Airway, always clear the airway. A blockage of blood and mucus in the windpipe can choke a patient to death almost as fast as a bullet. The paramedic used a suction pump which yielded a small amount of mucus, the sort a smoker might contain, but little blood. Air passage free, breathing shallow but sufficient to sustain life. To be safe, the paramedic clamped an oxygen mask with attached reservoir bag over the swollen face. It was the rapid swelling that worried him; he knew the sign too well.

Pulse check: regular but already too fast, another possible sign of cerebral trauma. The Glasgow Coma Scale measures the alertness of the human brain on a scale of fifteen. Fully awake and completely alert gives fifteen over fifteen. A test showed the patient was eleven over fifteen and falling.
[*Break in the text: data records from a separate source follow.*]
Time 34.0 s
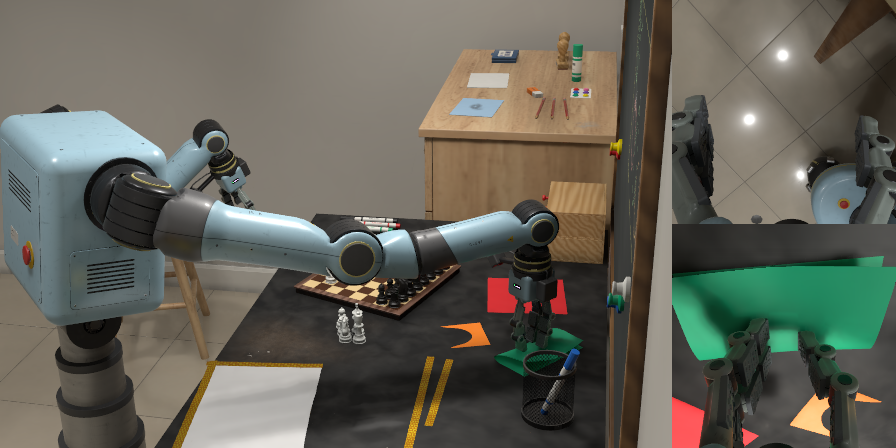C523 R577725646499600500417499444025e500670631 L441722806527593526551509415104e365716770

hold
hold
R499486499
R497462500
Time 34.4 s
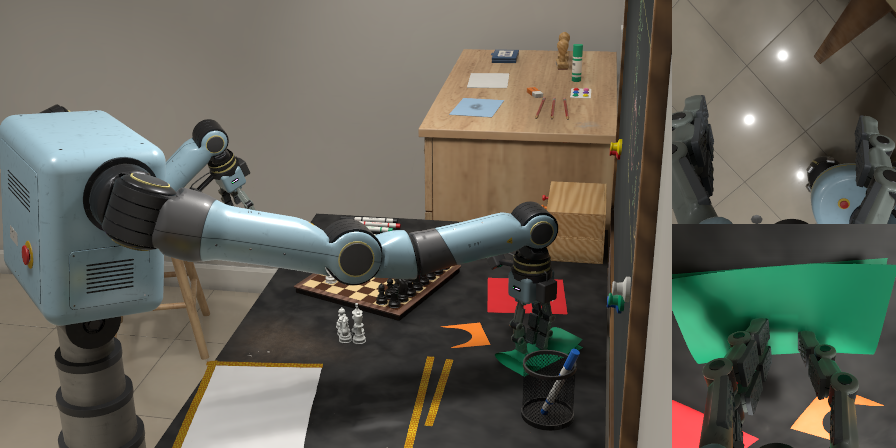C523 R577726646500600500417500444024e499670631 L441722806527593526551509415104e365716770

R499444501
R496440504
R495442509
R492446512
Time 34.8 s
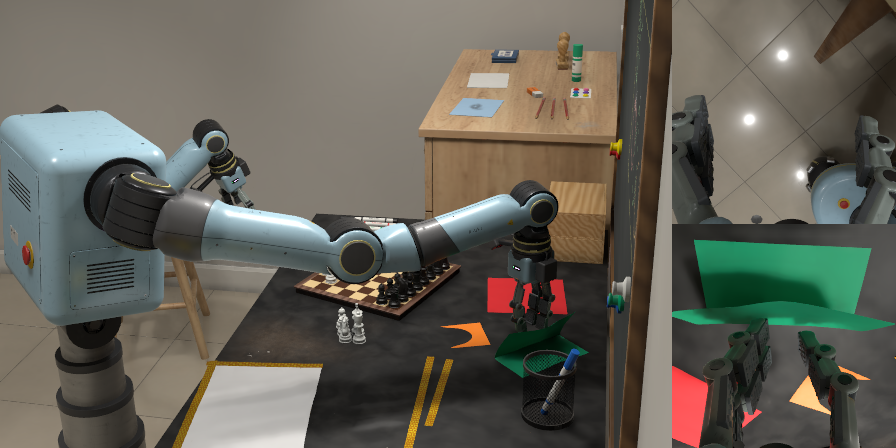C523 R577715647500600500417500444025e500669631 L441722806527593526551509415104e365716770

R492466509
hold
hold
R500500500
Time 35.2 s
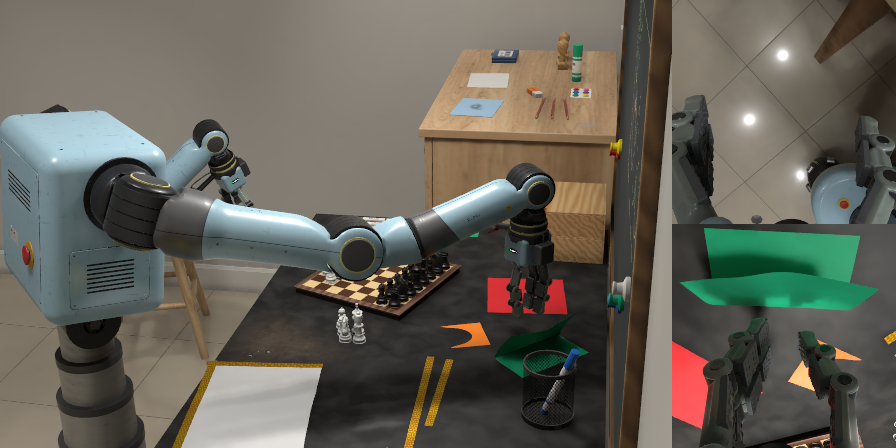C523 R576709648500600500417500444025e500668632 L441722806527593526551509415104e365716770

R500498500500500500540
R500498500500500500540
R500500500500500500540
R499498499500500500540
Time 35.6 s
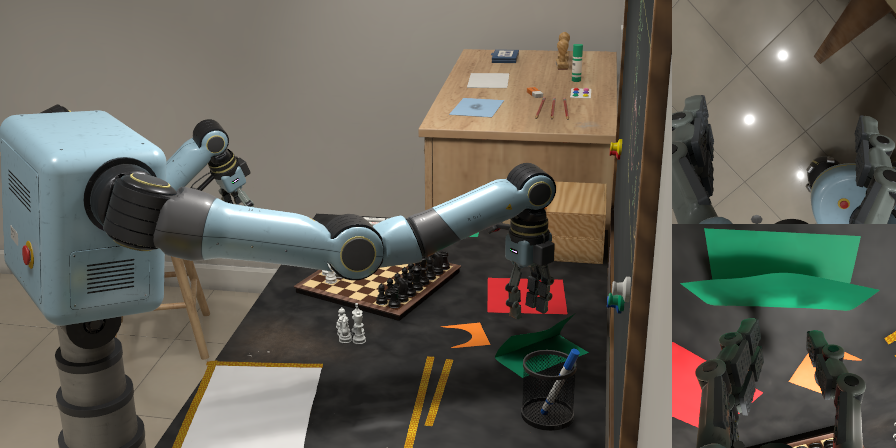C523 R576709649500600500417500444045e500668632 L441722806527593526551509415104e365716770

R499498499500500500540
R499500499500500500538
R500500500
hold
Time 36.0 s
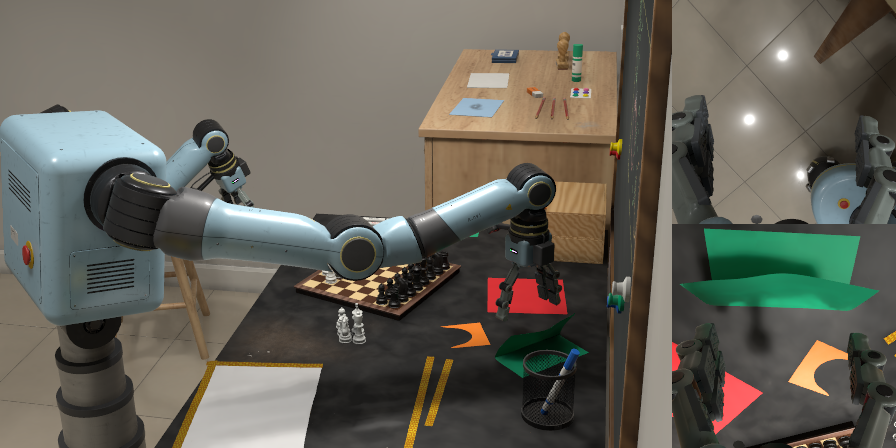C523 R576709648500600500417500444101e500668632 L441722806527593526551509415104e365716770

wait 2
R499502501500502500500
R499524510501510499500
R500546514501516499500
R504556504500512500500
A figure of three is deep coma, under that—death.

“Royal London,” he shouted over the wail of the siren. “A and E plus neuro.” The driver nodded, went through a major crossroads against the lights as cars and trucks pulled over, then changed tack towards Whitechapel. The Royal London Hospital in Whitechapel Road has an advanced neurosurgical unit; one nearer to the ambulance’s position did not, but if ‘neuro’ were needed, the extra few driving minutes would pay dividends.
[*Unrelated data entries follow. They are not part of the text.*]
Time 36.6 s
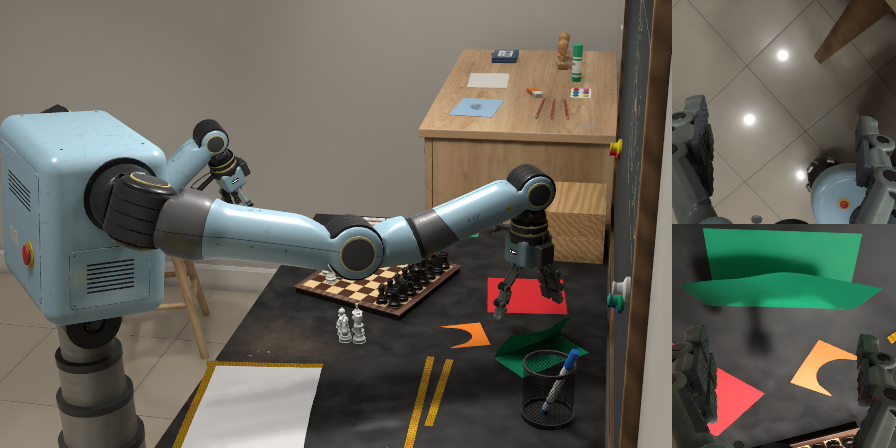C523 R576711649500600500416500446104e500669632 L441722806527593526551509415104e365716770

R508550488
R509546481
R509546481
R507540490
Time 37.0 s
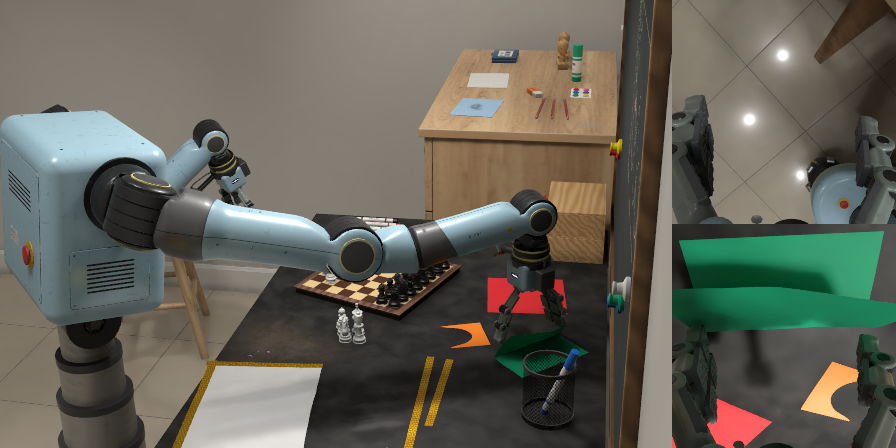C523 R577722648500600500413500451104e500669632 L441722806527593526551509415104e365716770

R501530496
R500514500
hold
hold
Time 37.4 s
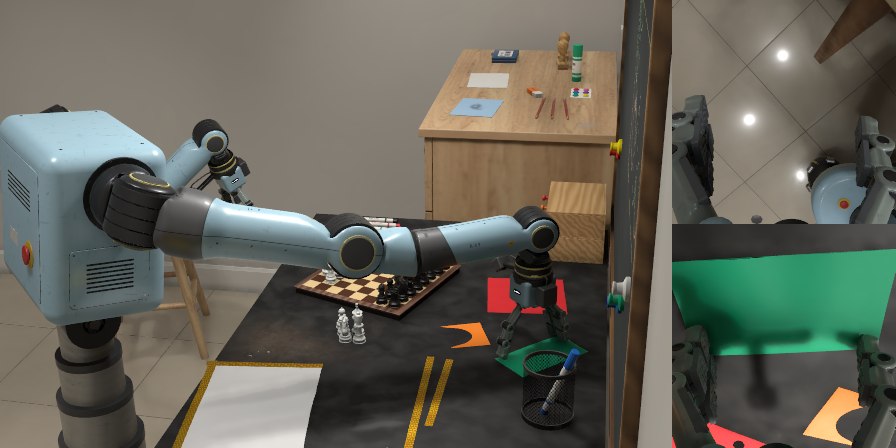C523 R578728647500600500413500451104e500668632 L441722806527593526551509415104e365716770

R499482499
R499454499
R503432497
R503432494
The driver was talking to his Control, giving his exact position in south Tottenham, estimated time of arrival at the Royal London, and asking for a complete Accident and Emergency trauma team to be ready and waiting.

The paramedic in the back was right. One of the possible call signs of major head injury, particularly after an assault, is that the soft tissue of the entire face and head swells rapidly to a great, bloated, unrecognizable gargoyle. The face of the injured man had begun swelling back on the pavement; by the time the ambulance swerved into the A and E bay at the Royal, the face was like a football. The doors crashed open; the gurney was lowered into the care of the trauma team. There were three doctors under the command of the consultant, Mr. Carl Bateman; these were an anaesthetist and two juniors; there were also three nurses.

They enveloped the gurney, lifted the patient (still on the spine board) onto one of their own trolleys and wheeled him away. “I’ll need my spine board back,” shouted the paramedic, but no-one heard him. He would have to collect it the next day. The policeman scrambled out.

“Where do I go?” he asked.

“In there,” said the paramedic, “but don’t get in the way.” The constable nodded obediently and trotted through the swing doors, still hoping for a statement. The only one he got was from a senior staff nurse.

“Sit there,” she said, “and don’t get in the way.” Within half an hour Paradise Way was a buzz of activity. A uniformed inspector from the Dover Street police station, known simply in those parts as the Dover ‘nick’, had taken charge. The street up and down from the attack site had been cordoned off with striped tape. A dozen officers were quartering the area, concentrating on the shops along the parade and the six floors of flats that stood above them. The apartments across the road from the scene of the crime were of particular interest, for anyone looking out and down might well have seen it all. But it was uphill work. Reactions varied from genuine apology through bovine denial to outright abuse. The door-knocking went on.

The inspector had quickly called for a fellow-rank officer from CID, for it was clear this was a job for detectives. At the Dover nick D I Jack Burns had been summoned from a half-drunk and much-treasured cup of tea in the canteen to the presence of Detective Superintendent Alan Parfitt to be told to take over the Paradise Way mugging. He protested that he was handling a chain of car thefts, a hit-and-run and was due in court the next morning. To no avail. Shortage of staff, he was told. August, bloody August, he growled as he left.